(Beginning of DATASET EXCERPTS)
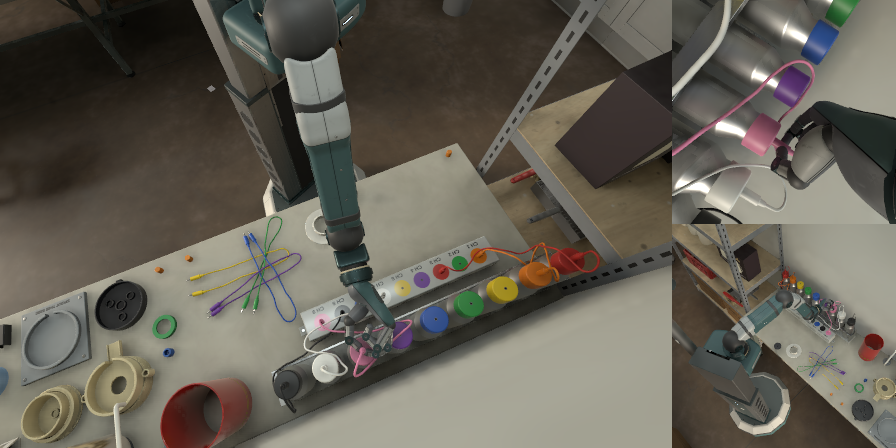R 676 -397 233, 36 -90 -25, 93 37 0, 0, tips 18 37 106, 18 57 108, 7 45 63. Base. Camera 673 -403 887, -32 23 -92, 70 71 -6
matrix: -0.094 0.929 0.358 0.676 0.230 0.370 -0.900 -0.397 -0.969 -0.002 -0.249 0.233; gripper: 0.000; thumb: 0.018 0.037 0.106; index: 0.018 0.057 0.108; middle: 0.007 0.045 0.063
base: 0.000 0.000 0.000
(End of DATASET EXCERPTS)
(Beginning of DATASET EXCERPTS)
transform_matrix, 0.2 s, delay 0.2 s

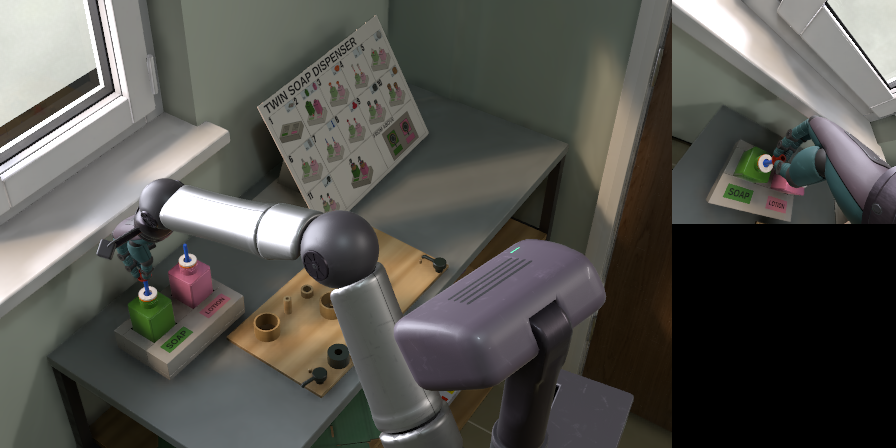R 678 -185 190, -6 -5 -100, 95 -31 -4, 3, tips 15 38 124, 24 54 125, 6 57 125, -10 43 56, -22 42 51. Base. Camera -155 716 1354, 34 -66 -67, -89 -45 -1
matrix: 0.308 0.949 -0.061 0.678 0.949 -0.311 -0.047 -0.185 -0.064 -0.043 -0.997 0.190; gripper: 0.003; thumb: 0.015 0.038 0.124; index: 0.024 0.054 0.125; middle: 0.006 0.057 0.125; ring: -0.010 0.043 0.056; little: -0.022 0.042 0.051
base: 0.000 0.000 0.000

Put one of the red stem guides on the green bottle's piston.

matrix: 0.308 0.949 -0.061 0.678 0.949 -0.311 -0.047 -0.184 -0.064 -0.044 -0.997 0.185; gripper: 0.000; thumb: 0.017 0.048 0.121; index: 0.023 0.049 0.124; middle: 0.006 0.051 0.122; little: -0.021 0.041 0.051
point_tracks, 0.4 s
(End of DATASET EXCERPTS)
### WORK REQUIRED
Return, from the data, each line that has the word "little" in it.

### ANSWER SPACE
matrix: 0.308 0.949 -0.061 0.678 0.949 -0.311 -0.047 -0.185 -0.064 -0.043 -0.997 0.190; gripper: 0.003; thumb: 0.015 0.038 0.124; index: 0.024 0.054 0.125; middle: 0.006 0.057 0.125; ring: -0.010 0.043 0.056; little: -0.022 0.042 0.051
matrix: 0.308 0.949 -0.061 0.678 0.949 -0.311 -0.047 -0.184 -0.064 -0.044 -0.997 0.185; gripper: 0.000; thumb: 0.017 0.048 0.121; index: 0.023 0.049 0.124; middle: 0.006 0.051 0.122; little: -0.021 0.041 0.051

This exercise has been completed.